Am I a mad person struggling to deal with a perfectly sane world?
Or am I perfectly sane struggling to live a mad world?
And this is my predicament, swinging from one extreme to the other and not knowing wether I'm coming or going or who to trust/turn to (or wether to simply remain self-reliant??)
0 likes, 3 replies
boing333 mark_34879
Posted
https://patient.info/forums/discuss/personality-disorders-271654
When asking yourself, "do I have a personality disorder?", also ask yourself, "in comparison to what?"
There's a difference between something that genuinely affects your quality of life and personality traits you have, naturally, that don't affect your quality of life but are the product of hypochondria. Don't look for a diagnosis; some can often explain a lot about who a person is but most personality disorders can apply to everybody in some way or another.
mark_34879 boing333
Posted
And I hear what you say about hypochondria but it IS difficult for me to tell the difference sometimes?
I mean I suffer from depression but if I was to really describe how I feel it would be 'supression' rather than depression and this more acurately describes how I feel.

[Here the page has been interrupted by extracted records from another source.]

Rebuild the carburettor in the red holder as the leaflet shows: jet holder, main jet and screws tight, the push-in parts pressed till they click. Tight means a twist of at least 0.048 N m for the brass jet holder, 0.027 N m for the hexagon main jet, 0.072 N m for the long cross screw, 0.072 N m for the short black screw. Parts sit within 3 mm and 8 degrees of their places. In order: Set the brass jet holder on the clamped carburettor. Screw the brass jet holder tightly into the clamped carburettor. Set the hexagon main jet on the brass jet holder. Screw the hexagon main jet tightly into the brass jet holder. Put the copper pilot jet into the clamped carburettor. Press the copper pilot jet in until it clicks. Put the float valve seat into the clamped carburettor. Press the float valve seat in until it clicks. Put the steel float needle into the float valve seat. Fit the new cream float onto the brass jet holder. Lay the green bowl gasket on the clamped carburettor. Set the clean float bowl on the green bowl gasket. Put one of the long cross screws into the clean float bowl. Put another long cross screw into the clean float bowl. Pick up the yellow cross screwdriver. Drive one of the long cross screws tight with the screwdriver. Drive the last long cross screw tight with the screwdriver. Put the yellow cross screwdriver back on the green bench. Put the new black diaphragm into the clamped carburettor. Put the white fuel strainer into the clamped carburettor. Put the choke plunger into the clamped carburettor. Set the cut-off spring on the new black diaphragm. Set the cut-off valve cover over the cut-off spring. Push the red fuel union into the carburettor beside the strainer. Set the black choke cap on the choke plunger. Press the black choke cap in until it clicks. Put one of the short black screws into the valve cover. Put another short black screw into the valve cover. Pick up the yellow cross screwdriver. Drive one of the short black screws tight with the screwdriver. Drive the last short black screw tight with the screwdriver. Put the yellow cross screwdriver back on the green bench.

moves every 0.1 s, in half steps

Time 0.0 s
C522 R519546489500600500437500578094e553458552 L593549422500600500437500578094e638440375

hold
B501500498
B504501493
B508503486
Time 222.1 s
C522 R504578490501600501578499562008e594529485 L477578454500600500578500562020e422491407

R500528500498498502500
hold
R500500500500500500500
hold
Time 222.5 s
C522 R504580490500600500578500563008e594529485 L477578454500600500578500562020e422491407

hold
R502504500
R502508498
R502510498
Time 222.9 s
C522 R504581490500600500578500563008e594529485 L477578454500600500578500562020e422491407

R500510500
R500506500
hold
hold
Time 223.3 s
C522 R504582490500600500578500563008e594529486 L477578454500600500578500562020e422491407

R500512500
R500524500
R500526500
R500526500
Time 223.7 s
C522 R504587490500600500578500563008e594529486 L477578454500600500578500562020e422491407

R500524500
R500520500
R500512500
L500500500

Its kind of like a 'locked in' syndrome where I feel like there's this really creative, vibrant, energetic, loving person who just really finds it incredibly difficult to find a means of expelressing itself in a world hell bent on conformity and profit at any cost.
I mean I simply cannot seem to 'fit in' and of course this leads to a feeling of being suppressed (depressed) etc.
And I have tried all the self help/positive thinking etc bit I just quickly get overwhelmed and blow a fuse etc.
And I have tried 'just getting on with it' but then life becomes overwhelming and I need help and the whole cycle starts over again (of course this is extremely simplified to make my point)
So yes, do I have a personality disorder? And if so compared to what? To some sanitised 'Pleasantville' Simon Cowell wet dream where everybody has perfect white teeth, 2.4 kids, a perfect marriage, and a favourite James Bond and/or supermodel (sorry that last bit was a conversation I overheard on the tram earlier)
And I have become quite isolated and extremely disillusioned especially since my marriage ended (after nine months!!) but I guess that's fairly 'normal'??